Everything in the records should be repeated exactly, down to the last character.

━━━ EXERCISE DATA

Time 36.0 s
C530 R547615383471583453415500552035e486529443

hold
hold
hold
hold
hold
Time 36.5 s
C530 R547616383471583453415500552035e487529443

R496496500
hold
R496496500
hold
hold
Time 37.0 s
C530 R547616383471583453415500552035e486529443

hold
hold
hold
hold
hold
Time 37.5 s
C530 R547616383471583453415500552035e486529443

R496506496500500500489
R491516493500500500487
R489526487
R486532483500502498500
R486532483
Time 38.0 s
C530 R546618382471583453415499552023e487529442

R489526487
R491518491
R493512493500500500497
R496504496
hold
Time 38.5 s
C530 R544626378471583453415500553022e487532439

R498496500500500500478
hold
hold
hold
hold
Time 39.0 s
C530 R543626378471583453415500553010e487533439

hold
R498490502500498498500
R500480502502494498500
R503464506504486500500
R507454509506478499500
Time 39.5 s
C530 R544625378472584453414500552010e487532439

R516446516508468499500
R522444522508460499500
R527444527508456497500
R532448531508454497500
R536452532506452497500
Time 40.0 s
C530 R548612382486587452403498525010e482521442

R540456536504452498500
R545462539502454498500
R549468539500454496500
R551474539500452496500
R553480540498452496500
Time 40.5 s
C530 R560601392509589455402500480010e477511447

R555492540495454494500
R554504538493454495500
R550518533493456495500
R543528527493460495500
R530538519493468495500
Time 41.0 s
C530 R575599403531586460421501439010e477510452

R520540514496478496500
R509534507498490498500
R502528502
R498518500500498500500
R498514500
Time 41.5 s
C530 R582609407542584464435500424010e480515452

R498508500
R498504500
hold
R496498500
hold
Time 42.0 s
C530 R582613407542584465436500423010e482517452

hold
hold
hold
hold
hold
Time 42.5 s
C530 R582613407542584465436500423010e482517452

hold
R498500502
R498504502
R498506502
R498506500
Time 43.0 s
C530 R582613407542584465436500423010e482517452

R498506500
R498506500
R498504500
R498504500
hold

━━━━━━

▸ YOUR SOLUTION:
Time 36.0 s
C530 R547615383471583453415500552035e486529443

hold
hold
hold
hold
hold
Time 36.5 s
C530 R547616383471583453415500552035e487529443

R496496500
hold
R496496500
hold
hold
Time 37.0 s
C530 R547616383471583453415500552035e486529443

hold
hold
hold
hold
hold
Time 37.5 s
C530 R547616383471583453415500552035e486529443

R496506496500500500489
R491516493500500500487
R489526487
R486532483500502498500
R486532483
Time 38.0 s
C530 R546618382471583453415499552023e487529442

R489526487
R491518491
R493512493500500500497
R496504496
hold
Time 38.5 s
C530 R544626378471583453415500553022e487532439

R498496500500500500478
hold
hold
hold
hold
Time 39.0 s
C530 R543626378471583453415500553010e487533439

hold
R498490502500498498500
R500480502502494498500
R503464506504486500500
R507454509506478499500
Time 39.5 s
C530 R544625378472584453414500552010e487532439

R516446516508468499500
R522444522508460499500
R527444527508456497500
R532448531508454497500
R536452532506452497500
Time 40.0 s
C530 R548612382486587452403498525010e482521442

R540456536504452498500
R545462539502454498500
R549468539500454496500
R551474539500452496500
R553480540498452496500
Time 40.5 s
C530 R560601392509589455402500480010e477511447

R555492540495454494500
R554504538493454495500
R550518533493456495500
R543528527493460495500
R530538519493468495500
Time 41.0 s
C530 R575599403531586460421501439010e477510452

R520540514496478496500
R509534507498490498500
R502528502
R498518500500498500500
R498514500
Time 41.5 s
C530 R582609407542584464435500424010e480515452

R498508500
R498504500
hold
R496498500
hold
Time 42.0 s
C530 R582613407542584465436500423010e482517452

hold
hold
hold
hold
hold
Time 42.5 s
C530 R582613407542584465436500423010e482517452

hold
R498500502
R498504502
R498506502
R498506500
Time 43.0 s
C530 R582613407542584465436500423010e482517452

R498506500
R498506500
R498504500
R498504500
hold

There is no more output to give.